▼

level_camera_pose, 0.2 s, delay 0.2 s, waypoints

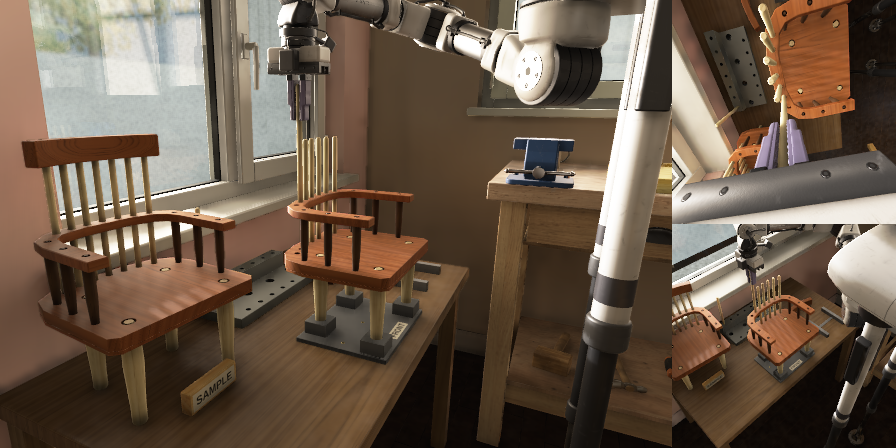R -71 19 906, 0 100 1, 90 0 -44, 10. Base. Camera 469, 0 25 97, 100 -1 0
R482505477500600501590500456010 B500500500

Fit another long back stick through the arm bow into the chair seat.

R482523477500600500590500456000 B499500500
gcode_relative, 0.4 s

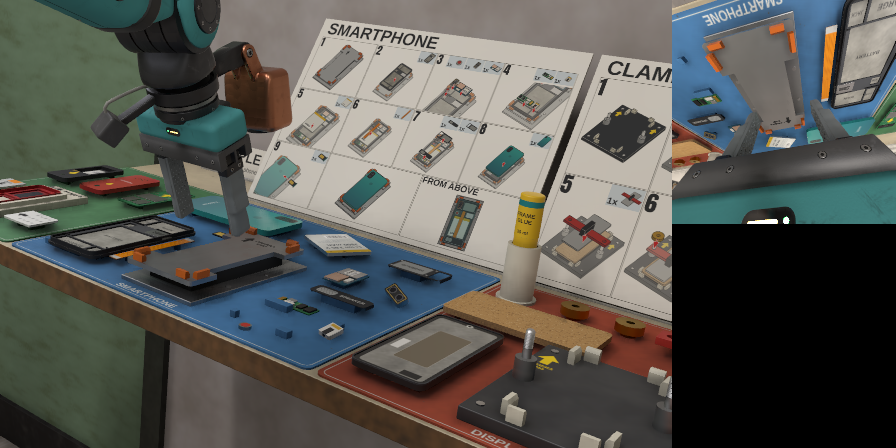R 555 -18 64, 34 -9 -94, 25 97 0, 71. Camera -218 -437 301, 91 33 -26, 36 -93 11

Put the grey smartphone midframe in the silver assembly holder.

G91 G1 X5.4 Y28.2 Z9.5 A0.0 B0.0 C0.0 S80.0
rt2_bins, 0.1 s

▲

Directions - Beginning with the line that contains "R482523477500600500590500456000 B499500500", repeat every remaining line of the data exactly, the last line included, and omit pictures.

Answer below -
R482523477500600500590500456000 B499500500
gcode_relative, 0.4 s

R 555 -18 64, 34 -9 -94, 25 97 0, 71. Camera -218 -437 301, 91 33 -26, 36 -93 11

Put the grey smartphone midframe in the silver assembly holder.

G91 G1 X5.4 Y28.2 Z9.5 A0.0 B0.0 C0.0 S80.0
rt2_bins, 0.1 s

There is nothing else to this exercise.